A virtual instrument may approach the quality of the real thing, but in the case of digitally modeled pianos, there are enormous obstacles to creating a truly faithful reproduction.
Think of a piano. You play a note and get a tone which fades away gradually. That's a true statement in one sense, but absolutely wrong in another, because a piano note is almost infinitely more complex than that statement would seem to imply. In fact, it's probably a better description of the sound of a doorbell. Here's why a piano is more complex.
First, piano keyboards aren't switches. They certainly don't have many degrees of freedom, but you can play them hard, soft or every stage in between and, between the loudest and softest note on a piano, there's a vast number of intermediate qualities of tone.
The most important thing to consider here is that a piano is a complex object. It's not a simple sine or square wave generator. In fact, it's one of the hardest instruments to model digitally.
What do we mean by digital modelling? It's completely analogous to making a computer model of an airplane or a racing car. The computer model is designed to behave like a real one, responding realistically to external inputs. A computer model of a saxophone would sound different to a sampled instrument, because it would generate tones based on how it was played. If you blow really hard, it might shoot up an octave. And you can do things with a model that you can't do with a sampled instrument: sliding realistically between the notes, for example.
But pianos have been stubbornly difficult to model, most likely because they're incredibly complex objects.
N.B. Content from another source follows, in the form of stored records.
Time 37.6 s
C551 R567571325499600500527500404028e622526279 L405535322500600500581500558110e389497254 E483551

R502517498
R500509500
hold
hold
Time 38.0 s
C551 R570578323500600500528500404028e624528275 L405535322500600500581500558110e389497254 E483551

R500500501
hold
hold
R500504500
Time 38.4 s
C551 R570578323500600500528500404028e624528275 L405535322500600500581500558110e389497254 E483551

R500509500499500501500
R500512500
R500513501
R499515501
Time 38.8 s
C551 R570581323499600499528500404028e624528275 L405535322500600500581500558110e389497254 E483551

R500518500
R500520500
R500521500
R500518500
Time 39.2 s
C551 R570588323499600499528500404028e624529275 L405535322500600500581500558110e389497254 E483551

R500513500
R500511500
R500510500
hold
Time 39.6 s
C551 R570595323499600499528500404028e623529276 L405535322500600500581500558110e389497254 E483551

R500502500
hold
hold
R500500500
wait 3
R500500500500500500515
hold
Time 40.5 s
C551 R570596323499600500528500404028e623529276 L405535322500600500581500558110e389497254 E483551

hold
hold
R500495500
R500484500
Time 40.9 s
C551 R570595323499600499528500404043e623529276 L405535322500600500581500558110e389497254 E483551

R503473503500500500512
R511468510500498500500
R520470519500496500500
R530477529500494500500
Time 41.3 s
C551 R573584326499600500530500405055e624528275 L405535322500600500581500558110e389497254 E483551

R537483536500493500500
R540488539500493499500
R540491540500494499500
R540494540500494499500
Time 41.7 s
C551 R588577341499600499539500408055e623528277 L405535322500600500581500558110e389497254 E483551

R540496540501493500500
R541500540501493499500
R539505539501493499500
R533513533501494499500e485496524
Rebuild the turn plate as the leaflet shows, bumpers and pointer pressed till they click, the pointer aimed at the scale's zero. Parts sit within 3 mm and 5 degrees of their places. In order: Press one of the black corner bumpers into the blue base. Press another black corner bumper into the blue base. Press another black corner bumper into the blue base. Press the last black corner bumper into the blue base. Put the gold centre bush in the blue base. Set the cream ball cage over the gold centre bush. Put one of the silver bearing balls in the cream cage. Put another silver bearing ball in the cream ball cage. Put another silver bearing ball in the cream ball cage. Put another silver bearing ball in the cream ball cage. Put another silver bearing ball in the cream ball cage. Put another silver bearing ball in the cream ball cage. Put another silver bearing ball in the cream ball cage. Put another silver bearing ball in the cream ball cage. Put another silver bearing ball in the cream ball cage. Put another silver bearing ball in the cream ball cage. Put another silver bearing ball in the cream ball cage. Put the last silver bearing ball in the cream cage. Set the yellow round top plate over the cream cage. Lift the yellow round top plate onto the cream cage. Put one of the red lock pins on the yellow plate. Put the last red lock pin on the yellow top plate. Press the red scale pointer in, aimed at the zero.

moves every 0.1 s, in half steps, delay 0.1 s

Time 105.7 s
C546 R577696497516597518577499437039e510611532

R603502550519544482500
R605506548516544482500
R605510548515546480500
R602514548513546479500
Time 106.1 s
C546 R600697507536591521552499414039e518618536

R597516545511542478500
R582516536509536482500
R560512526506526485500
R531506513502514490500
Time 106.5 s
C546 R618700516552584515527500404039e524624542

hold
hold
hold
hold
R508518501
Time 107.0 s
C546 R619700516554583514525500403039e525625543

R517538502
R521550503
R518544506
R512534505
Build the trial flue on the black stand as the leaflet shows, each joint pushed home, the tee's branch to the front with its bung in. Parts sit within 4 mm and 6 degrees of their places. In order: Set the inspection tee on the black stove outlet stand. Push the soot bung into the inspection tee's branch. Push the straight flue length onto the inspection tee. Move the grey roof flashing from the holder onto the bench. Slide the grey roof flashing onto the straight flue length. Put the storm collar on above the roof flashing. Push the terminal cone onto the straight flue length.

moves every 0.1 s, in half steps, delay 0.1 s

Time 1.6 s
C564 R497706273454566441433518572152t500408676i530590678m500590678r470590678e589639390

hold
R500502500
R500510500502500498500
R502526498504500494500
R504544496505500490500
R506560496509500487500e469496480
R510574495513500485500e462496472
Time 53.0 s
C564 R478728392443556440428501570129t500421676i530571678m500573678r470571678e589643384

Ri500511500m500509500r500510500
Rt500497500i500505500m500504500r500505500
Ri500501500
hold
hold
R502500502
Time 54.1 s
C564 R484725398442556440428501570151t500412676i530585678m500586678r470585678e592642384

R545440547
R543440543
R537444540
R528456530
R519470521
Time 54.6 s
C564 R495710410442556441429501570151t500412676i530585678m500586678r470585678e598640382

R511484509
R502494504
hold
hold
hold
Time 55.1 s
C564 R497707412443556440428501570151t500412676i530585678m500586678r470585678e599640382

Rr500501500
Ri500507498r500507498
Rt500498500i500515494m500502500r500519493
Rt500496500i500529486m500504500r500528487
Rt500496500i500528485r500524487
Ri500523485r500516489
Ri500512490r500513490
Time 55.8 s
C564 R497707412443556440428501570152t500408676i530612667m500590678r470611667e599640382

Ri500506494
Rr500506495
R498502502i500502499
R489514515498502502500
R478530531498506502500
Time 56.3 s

If you think about a xylophone, that would be relatively easy to model. You'd have to figure out how each note of the xylophone would react to being hit by a hard or soft hammer. Again, that's fairly easy, because the bars of a xylophone are simple shapes and would vibrate in modes that would be simple to calculate. With a piano, it's harder, for two main reasons. First, the higher up the keyboard you go, the more strings are used per note. These won't be tuned exactly, so the multiple, slightly different frequencies they produce they will 'beat' with each other. You have to take all this into account. Second, the strings are fastened to an iron frame and the frame itself vibrates when a note is hit, making all the other notes vibrate (although they're usually dampened, but aren't if the sustain pedal is pressed).
As certain notes are sounded, other notes will vibrate sympathetically. Still others will vibrate, even if they're not harmonically related to the original stuck note, simply because the impact of the hammer will be transmitted across the frame.
And finally, the sound from the notes and the frame of the piano will be transmitted through the wooden frame, which will itself vibrate.
There is absolutely no limit to the depth of nuance that could be modelled. Even the best model has to max out somewhere.
Shortcomings and Improvements
When you consider all of the above, it's easy to see why a sampled piano is never going to be perfect. It's because each sampled note will also record the entire set of resonances from the piano at the time the note was struck. That's fine, if you only ever play one note – it is a recording, after all. But if you play multiple sampled notes, you will also be playing back multiple sets of resonances. That doesn't happen with a real piano, because when you play multiple notes on a real instrument, the piano resonates uniquely to that combination of notes.
Piano samplers that create notes through pitch shifting an original note will sound even worse, because not only is the note shifted, but all the resonances are, too. It's as if the piano gets bigger or smaller, depending on whether you're shifting the note up or down. This is exactly the same issue as you get when you speed up or slow down a human voice.
But modelled pianos are getting better. Pianoteq has a very convincing modelled piano product.